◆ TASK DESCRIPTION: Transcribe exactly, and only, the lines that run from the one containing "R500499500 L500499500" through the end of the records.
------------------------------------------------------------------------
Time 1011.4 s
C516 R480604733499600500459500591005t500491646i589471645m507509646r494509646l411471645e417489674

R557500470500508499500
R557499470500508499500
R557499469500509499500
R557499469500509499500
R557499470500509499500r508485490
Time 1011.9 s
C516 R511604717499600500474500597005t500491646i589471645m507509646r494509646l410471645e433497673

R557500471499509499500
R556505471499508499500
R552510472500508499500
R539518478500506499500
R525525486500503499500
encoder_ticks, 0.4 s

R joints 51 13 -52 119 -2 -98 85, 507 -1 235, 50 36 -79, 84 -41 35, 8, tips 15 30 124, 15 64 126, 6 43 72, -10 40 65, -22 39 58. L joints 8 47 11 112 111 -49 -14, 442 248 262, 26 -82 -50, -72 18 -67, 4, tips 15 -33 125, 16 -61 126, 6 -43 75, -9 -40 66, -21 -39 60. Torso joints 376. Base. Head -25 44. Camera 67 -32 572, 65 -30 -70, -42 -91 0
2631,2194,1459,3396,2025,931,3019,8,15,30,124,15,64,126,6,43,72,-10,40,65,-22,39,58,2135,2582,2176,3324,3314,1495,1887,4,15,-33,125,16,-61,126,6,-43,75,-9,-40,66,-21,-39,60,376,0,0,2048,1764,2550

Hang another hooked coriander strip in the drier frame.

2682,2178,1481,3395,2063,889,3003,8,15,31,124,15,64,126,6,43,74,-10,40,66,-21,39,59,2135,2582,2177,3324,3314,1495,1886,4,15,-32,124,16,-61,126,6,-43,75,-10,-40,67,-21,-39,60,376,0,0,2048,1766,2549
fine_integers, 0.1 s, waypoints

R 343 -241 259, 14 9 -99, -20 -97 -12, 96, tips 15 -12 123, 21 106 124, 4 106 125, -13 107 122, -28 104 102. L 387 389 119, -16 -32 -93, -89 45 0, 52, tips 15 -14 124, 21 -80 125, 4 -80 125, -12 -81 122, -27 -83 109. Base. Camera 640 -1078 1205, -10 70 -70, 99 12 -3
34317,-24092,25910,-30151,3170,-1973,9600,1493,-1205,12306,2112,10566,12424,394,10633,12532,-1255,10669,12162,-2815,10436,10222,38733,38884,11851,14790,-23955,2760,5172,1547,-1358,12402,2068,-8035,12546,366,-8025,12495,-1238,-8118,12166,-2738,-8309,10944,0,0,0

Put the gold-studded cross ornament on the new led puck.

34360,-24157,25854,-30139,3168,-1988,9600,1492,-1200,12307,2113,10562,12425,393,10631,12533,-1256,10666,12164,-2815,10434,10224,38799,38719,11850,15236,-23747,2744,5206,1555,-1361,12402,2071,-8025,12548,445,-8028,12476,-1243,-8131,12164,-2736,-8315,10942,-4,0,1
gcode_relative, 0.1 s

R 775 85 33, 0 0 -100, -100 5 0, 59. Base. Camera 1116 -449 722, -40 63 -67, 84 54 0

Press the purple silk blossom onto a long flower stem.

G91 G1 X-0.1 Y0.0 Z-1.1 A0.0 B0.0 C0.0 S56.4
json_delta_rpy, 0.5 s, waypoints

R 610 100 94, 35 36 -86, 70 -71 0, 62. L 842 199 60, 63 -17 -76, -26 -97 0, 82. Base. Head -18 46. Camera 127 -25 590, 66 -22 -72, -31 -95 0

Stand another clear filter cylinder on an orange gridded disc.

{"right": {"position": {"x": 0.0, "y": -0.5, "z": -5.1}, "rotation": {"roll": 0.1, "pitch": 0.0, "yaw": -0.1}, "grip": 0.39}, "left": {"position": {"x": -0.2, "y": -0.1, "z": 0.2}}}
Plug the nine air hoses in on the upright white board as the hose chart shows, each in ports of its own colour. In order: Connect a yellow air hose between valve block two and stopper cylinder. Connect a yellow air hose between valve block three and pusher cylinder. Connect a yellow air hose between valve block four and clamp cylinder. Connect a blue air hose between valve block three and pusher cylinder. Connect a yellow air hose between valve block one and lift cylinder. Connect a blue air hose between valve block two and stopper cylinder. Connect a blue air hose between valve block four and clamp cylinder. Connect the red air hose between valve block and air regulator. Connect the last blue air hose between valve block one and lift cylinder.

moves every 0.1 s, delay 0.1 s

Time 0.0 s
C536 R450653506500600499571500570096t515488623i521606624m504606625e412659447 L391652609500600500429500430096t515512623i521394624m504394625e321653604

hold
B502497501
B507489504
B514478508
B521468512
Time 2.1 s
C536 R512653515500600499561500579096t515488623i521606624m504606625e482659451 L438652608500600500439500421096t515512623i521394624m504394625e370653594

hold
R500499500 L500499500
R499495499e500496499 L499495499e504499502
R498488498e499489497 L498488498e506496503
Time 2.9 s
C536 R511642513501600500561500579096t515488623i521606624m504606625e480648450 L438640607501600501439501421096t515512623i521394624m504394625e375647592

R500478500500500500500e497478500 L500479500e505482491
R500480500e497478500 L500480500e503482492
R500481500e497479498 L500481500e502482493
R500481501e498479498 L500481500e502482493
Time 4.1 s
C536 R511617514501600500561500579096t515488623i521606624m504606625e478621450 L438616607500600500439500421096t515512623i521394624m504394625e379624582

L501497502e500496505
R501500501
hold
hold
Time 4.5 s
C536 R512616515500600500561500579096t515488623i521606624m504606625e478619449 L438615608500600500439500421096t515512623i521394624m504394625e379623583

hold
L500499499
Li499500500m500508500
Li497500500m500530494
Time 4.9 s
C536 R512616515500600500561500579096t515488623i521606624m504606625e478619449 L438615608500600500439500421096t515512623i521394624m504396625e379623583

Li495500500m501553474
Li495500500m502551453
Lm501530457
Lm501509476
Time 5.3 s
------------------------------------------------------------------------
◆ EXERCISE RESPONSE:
R500499500 L500499500
R499495499e500496499 L499495499e504499502
R498488498e499489497 L498488498e506496503
Time 2.9 s
C536 R511642513501600500561500579096t515488623i521606624m504606625e480648450 L438640607501600501439501421096t515512623i521394624m504394625e375647592

R500478500500500500500e497478500 L500479500e505482491
R500480500e497478500 L500480500e503482492
R500481500e497479498 L500481500e502482493
R500481501e498479498 L500481500e502482493
Time 4.1 s
C536 R511617514501600500561500579096t515488623i521606624m504606625e478621450 L438616607500600500439500421096t515512623i521394624m504394625e379624582

L501497502e500496505
R501500501
hold
hold
Time 4.5 s
C536 R512616515500600500561500579096t515488623i521606624m504606625e478619449 L438615608500600500439500421096t515512623i521394624m504394625e379623583

hold
L500499499
Li499500500m500508500
Li497500500m500530494
Time 4.9 s
C536 R512616515500600500561500579096t515488623i521606624m504606625e478619449 L438615608500600500439500421096t515512623i521394624m504396625e379623583

Li495500500m501553474
Li495500500m502551453
Lm501530457
Lm501509476
Time 5.3 s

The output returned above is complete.